Personal information
- Native name: Ален Мирзоян Ален Арменович Мирзоян
- Full name: Alen Armenovich MameMirzoianov
- Nationality: Russia
- Born: 17 July 1996 (age 30) Nevyansk, Sverdlovsk Oblast, Russia
- Height: 169 cm (5 ft 7 in)

Sport
- Country: Russia
- Sport: Wrestling
- Weight class: 67kg
- Rank: International master of sports
- Event: Greco-Roman
- Club: Verkh-Isetsky WC (Yekaterinburg)
- Coached by: Araik Koyumdzyan

Medal record
Men's freestyle wrestling
Representing Russia
U23 World Championships
| Silver medal – second place | 2017 Bydgoszcz | 66 kg |
| Bronze medal – third place | 2018 Bucharest | 67 kg |
U23 European Championships
| Gold medal – first place | 2018 Istanbul | 66 kg |
| Gold medal – first place | 2019 Novi Sad | 67 kg |

= Alen Mirzoian =

Russian freestyle wrestler

Alen Armenovich Mirzoian (Ален Арменович Мирзоян; born 17 July 1996) is a Russian Greco-Roman wrestler of Armenian ethnicity, who claimed twice the U23 European titles at the 2018 U23 European Wrestling Championships and 2019 U23 European Wrestling Championships. He wrestles at the 67 kg category on the international circuit.

== Sport career ==
In 2017, Alen won the silver medal at 2017 U23 World Wrestling Championships in the men's Greco-Roman 66 kg event. In June 2018, he became U23 European champion at the European U23 Championships held in Turkey in the men's Greco-Roman 67 kg event In November 2018, he competed at U23 World Championships, in semi-final match he lost to Olympic bronze medalist Mohamed Ibrahim El-Sayed of Egypt, but went on to wrestle back and win a bronze medal against Murat Firat of Turkey. In 2019, he came in first at the U23 European Championships again in the men's Greco-Roman 67 kg event.

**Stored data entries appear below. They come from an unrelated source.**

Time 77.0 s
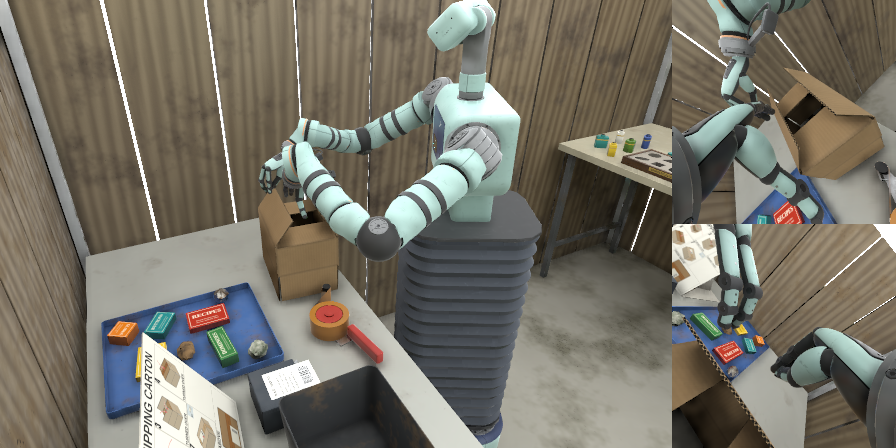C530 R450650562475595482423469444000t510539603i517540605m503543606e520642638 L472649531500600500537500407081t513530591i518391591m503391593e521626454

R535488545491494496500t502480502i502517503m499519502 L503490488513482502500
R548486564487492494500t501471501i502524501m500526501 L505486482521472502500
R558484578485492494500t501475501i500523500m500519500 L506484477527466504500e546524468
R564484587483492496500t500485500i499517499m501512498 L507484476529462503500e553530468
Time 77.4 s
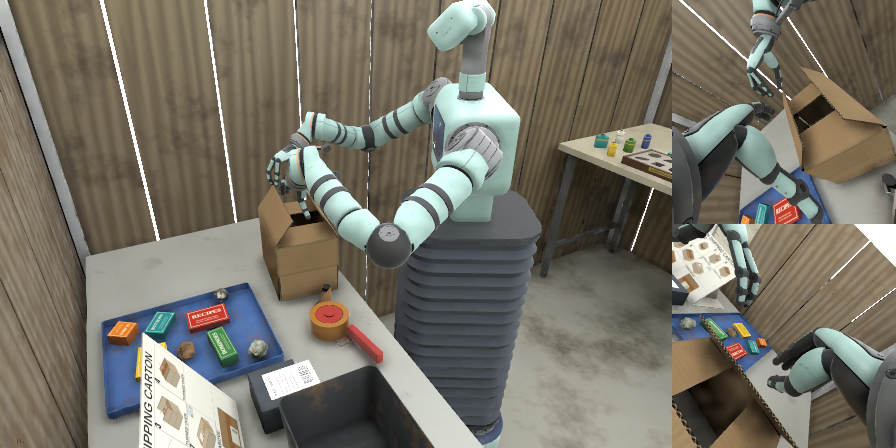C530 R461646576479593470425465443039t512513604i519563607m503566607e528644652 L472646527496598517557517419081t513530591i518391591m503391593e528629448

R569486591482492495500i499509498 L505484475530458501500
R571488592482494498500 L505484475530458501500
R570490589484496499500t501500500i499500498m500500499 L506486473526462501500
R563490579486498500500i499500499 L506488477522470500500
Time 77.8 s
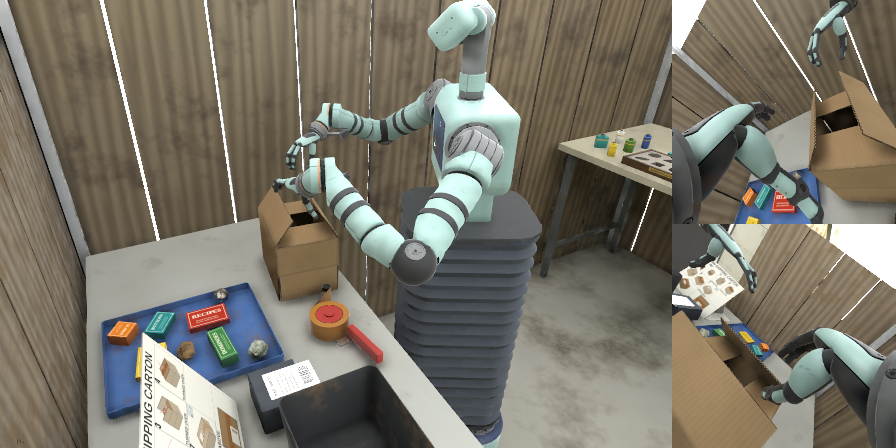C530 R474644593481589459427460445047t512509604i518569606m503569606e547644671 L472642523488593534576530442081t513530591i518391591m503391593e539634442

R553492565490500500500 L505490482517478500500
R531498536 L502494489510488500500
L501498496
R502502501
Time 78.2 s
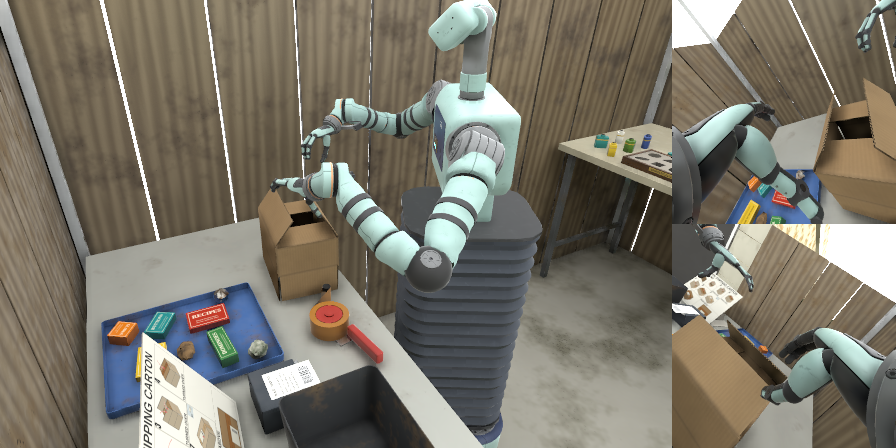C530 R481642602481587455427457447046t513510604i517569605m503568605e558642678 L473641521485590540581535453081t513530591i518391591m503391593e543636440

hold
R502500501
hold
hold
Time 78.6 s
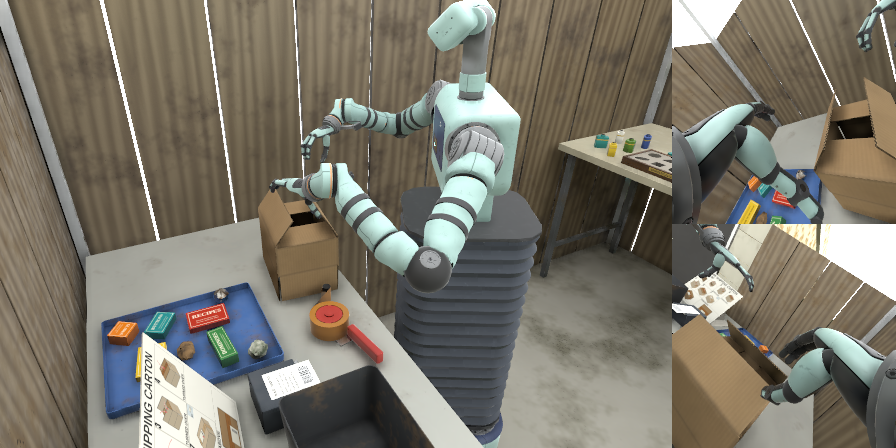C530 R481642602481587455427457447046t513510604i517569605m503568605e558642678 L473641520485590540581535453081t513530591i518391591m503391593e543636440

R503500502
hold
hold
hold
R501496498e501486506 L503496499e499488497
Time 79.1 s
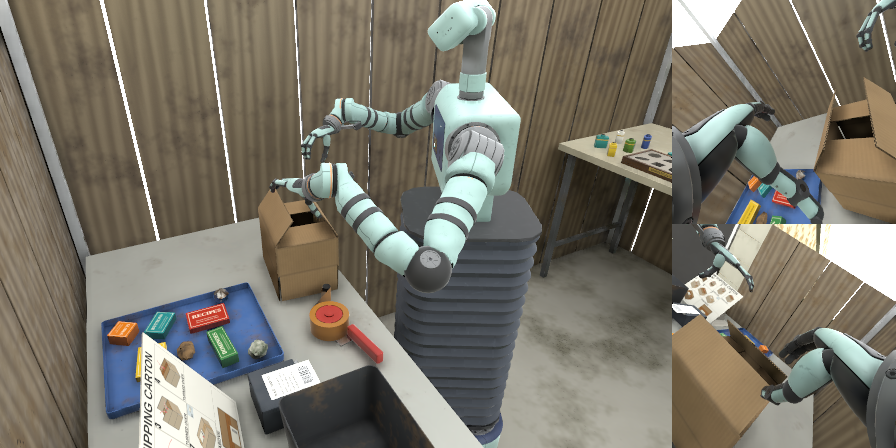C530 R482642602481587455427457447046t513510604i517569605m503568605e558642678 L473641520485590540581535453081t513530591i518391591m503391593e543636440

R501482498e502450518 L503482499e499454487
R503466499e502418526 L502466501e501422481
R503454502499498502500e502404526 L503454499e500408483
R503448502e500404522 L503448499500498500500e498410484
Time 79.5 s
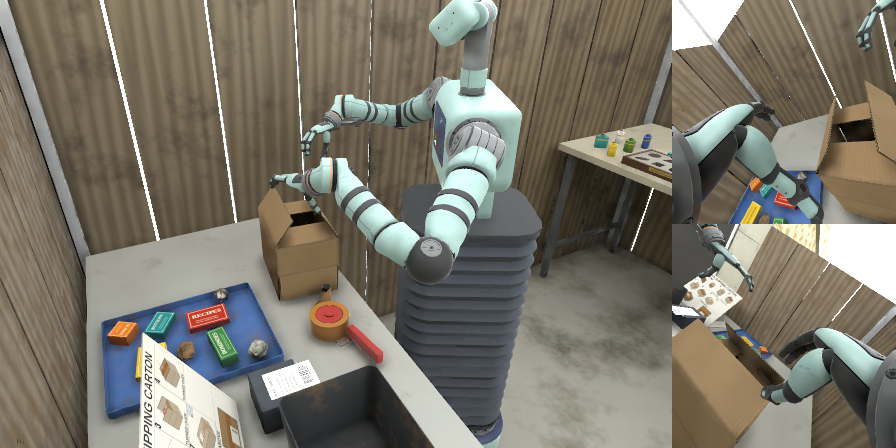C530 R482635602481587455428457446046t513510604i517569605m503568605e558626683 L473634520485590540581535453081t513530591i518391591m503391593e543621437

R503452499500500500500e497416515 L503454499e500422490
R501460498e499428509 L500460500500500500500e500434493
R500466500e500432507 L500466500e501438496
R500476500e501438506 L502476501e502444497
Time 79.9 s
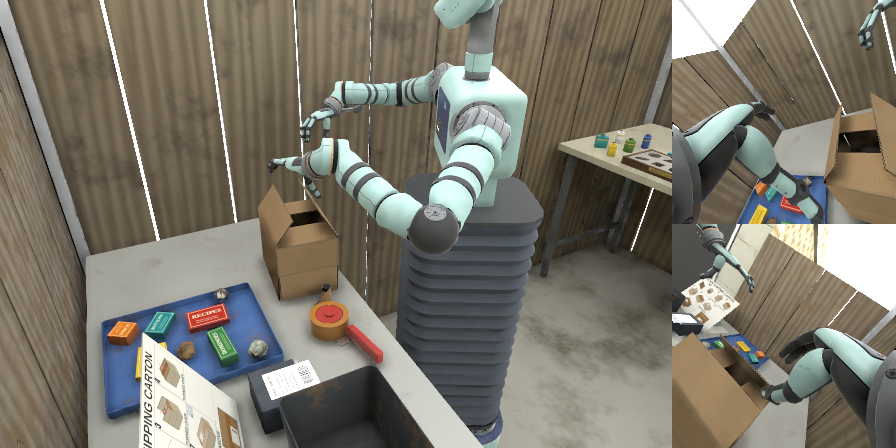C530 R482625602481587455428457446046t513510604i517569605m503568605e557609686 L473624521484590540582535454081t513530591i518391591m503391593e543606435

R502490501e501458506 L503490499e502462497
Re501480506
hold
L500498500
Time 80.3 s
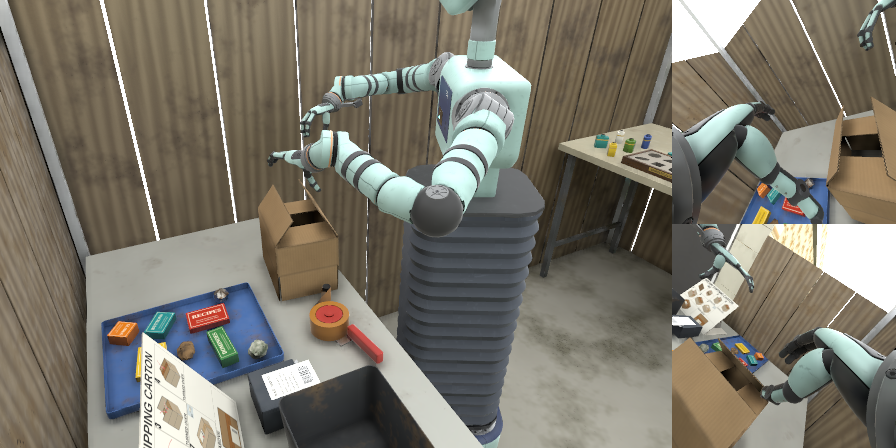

== Championships and achievements ==
- International level
- 2017 U23 World Wrestling Championships — 2nd.
- 2018 U23 World Wrestling Championships — 3nd.
- 2018 U23 European Wrestling Championships — 1st.
- 2019 U23 European Wrestling Championships — 1st.
- 2018 Oleg Karavaev international — 1st.
- National level
- 2017 Senior Russian National Championships — 3rd.
- 2019 Senior Russian National Championships — 3rd.
- 2020 Senior Russian National Championships — 2nd.